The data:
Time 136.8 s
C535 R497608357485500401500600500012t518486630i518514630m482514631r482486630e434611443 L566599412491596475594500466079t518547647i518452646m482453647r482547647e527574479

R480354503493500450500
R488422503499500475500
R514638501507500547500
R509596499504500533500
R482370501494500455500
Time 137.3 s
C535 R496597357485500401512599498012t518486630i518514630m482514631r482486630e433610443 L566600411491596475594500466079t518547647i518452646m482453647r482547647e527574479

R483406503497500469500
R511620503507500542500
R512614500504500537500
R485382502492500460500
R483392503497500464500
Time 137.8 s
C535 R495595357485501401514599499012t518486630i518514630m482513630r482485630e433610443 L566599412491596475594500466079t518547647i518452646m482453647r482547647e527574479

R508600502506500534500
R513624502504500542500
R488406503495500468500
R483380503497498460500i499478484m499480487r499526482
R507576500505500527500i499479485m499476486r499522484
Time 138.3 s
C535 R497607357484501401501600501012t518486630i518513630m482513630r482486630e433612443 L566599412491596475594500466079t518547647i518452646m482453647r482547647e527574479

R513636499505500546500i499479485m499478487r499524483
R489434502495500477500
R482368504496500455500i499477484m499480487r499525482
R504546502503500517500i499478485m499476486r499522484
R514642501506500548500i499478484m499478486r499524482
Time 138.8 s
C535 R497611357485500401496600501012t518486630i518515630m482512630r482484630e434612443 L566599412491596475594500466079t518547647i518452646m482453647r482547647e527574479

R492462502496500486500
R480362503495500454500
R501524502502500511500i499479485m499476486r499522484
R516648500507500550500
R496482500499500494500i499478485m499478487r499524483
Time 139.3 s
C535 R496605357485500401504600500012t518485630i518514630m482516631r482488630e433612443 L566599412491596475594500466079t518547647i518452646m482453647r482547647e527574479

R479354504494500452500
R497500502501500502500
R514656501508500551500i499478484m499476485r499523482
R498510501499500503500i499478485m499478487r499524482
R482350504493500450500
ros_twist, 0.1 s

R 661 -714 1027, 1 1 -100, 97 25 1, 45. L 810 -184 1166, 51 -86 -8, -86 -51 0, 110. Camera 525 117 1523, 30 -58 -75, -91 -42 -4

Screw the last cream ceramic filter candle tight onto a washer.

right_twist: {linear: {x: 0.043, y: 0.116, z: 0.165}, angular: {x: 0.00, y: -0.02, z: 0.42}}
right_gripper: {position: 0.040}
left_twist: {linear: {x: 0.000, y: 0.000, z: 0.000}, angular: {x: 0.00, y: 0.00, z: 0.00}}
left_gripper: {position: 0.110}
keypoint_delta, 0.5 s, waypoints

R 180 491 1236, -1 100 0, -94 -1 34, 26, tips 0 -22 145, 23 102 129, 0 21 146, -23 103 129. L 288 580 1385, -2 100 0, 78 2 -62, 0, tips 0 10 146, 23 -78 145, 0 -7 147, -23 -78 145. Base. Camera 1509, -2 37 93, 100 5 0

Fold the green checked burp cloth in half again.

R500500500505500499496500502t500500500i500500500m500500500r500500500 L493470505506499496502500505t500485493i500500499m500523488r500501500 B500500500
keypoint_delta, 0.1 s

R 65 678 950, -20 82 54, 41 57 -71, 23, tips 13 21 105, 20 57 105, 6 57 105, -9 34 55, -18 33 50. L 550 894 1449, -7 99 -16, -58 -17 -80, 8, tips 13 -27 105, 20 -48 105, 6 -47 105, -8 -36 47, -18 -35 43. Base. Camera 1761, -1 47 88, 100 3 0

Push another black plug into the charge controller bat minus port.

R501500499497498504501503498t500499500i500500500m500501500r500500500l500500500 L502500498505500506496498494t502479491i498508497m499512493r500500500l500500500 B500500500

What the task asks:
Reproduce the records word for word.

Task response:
Time 136.8 s
C535 R497608357485500401500600500012t518486630i518514630m482514631r482486630e434611443 L566599412491596475594500466079t518547647i518452646m482453647r482547647e527574479

R480354503493500450500
R488422503499500475500
R514638501507500547500
R509596499504500533500
R482370501494500455500
Time 137.3 s
C535 R496597357485500401512599498012t518486630i518514630m482514631r482486630e433610443 L566600411491596475594500466079t518547647i518452646m482453647r482547647e527574479

R483406503497500469500
R511620503507500542500
R512614500504500537500
R485382502492500460500
R483392503497500464500
Time 137.8 s
C535 R495595357485501401514599499012t518486630i518514630m482513630r482485630e433610443 L566599412491596475594500466079t518547647i518452646m482453647r482547647e527574479

R508600502506500534500
R513624502504500542500
R488406503495500468500
R483380503497498460500i499478484m499480487r499526482
R507576500505500527500i499479485m499476486r499522484
Time 138.3 s
C535 R497607357484501401501600501012t518486630i518513630m482513630r482486630e433612443 L566599412491596475594500466079t518547647i518452646m482453647r482547647e527574479

R513636499505500546500i499479485m499478487r499524483
R489434502495500477500
R482368504496500455500i499477484m499480487r499525482
R504546502503500517500i499478485m499476486r499522484
R514642501506500548500i499478484m499478486r499524482
Time 138.8 s
C535 R497611357485500401496600501012t518486630i518515630m482512630r482484630e434612443 L566599412491596475594500466079t518547647i518452646m482453647r482547647e527574479

R492462502496500486500
R480362503495500454500
R501524502502500511500i499479485m499476486r499522484
R516648500507500550500
R496482500499500494500i499478485m499478487r499524483
Time 139.3 s
C535 R496605357485500401504600500012t518485630i518514630m482516631r482488630e433612443 L566599412491596475594500466079t518547647i518452646m482453647r482547647e527574479

R479354504494500452500
R497500502501500502500
R514656501508500551500i499478484m499476485r499523482
R498510501499500503500i499478485m499478487r499524482
R482350504493500450500
ros_twist, 0.1 s

R 661 -714 1027, 1 1 -100, 97 25 1, 45. L 810 -184 1166, 51 -86 -8, -86 -51 0, 110. Camera 525 117 1523, 30 -58 -75, -91 -42 -4

Screw the last cream ceramic filter candle tight onto a washer.

right_twist: {linear: {x: 0.043, y: 0.116, z: 0.165}, angular: {x: 0.00, y: -0.02, z: 0.42}}
right_gripper: {position: 0.040}
left_twist: {linear: {x: 0.000, y: 0.000, z: 0.000}, angular: {x: 0.00, y: 0.00, z: 0.00}}
left_gripper: {position: 0.110}
keypoint_delta, 0.5 s, waypoints

R 180 491 1236, -1 100 0, -94 -1 34, 26, tips 0 -22 145, 23 102 129, 0 21 146, -23 103 129. L 288 580 1385, -2 100 0, 78 2 -62, 0, tips 0 10 146, 23 -78 145, 0 -7 147, -23 -78 145. Base. Camera 1509, -2 37 93, 100 5 0

Fold the green checked burp cloth in half again.

R500500500505500499496500502t500500500i500500500m500500500r500500500 L493470505506499496502500505t500485493i500500499m500523488r500501500 B500500500
keypoint_delta, 0.1 s

R 65 678 950, -20 82 54, 41 57 -71, 23, tips 13 21 105, 20 57 105, 6 57 105, -9 34 55, -18 33 50. L 550 894 1449, -7 99 -16, -58 -17 -80, 8, tips 13 -27 105, 20 -48 105, 6 -47 105, -8 -36 47, -18 -35 43. Base. Camera 1761, -1 47 88, 100 3 0

Push another black plug into the charge controller bat minus port.

R501500499497498504501503498t500499500i500500500m500501500r500500500l500500500 L502500498505500506496498494t502479491i498508497m499512493r500500500l500500500 B500500500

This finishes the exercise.